BENSAHELFirst of all, nobody who is unable to handle the rigors of combat positions, men or women, is going to be allowed to serve in those positions.
BENSAHELThere are strict standards.
GJELTENAnd these have (unintelligible) they're looking for resilience now. Aren't they?
BENSAHELAbsolutely. So if that's a problem for an individual woman or an individual man, and that happens as well, that kind of empathy or if it's too emotional, those people will not meet the qualifications for those positions. But I do think the caller raises an interesting point in that women, as in general, sometimes do have different styles of thinking and approaching a problem and that diversity is a strength of the force. And that was recently said by General Joe Votel, who's the Commander of US Special Operations Command, about to be the next Commander of United States Central Command.
BENSAHELHe sent out a message to interested parties, special operators, explaining the rationale for his decision not to request an exception for women, because he had that option, as well. And he said, our mission is enhanced by diverse capabilities and viewpoints. And specifically said that having women in the force because of the diversity of viewpoints it could bring, which is something that's been shown in the private sector for a very long time, groups of identical people, whether it's race, gender, background, socio-economic situation, whatever, don't make as good collective decisions as groups with diversity. And so this has the real potential to be a real strength for the military.
GJELTENJames, we've skipped over a little bit, this issue of the draft. But it's one that provokes our listeners. We -- Douglas sent us an email, saying, for a long time, I've thought universal military service would be beneficial to America. It might change the discussion in Washington about entering into so many wars. On the other hand, we have a caller Bill. I'm not going to have time to take his call. Bill, sorry about that. But he says, nobody should be required to register for the draft, neither men nor women.
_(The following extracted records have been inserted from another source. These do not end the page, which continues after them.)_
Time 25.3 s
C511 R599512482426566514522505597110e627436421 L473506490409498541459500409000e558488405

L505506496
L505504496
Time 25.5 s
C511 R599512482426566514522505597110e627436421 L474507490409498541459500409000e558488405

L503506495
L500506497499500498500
KITFIELDWell, haven't we come a long way when it was thought that that was the most -- one of the most fundamental responsibilities of citizenship is when your country goes to war that you participate in that. The all-volunteer force has gotten us away from that. And it's not going to change. I have a very hard time thinking that after a decade of war, and we haven't called a draft, that we're going to call up a draft in the future, unless it's some sort of existential threat, which I don't see coming.
GJELTENQuickly, Katy, last words on how we need to move forward from here, in your judgment.
DAMI think that we all need to foster a mature, inclusive environment. This really comes down to leadership. Again, the Rand Corporation found that the only time that introducing women into a lot of these units will affect any type of cohesion is if the environment was found to be hostile upon entering. And I'll tell you what, in the Marine Corps, a commander can make or break the environment of his or her unit. So, what we need to do is we need to have a mature perspective. We need to recognize that some peoples' fears might be unfounded, but they need to be taken seriously. And we need to have a mature discussion about how to do this right. And then welcome these women with open arms to serve alongside their brothers in arms.
GJELTENWell, that's what we're all about on "The Diane Rehm Show" is having mature discussions. I'd like to thank our guests this morning. Nora Bensahel, distinguished Scholar in Residence at the School for International Service at American University. She's written a lot on this issue. Katelyn van Dam, Marine Major Reservist, Attack Helicopter Pilot and combat veteran and co-director of No Exceptions, which is an initiative of the Truman Project and the Center for National Policy. Also, Gayle Tzemach Lemmon and James Kitfield from the National Journal. I'm Tom Gjelten. Thanks for listening.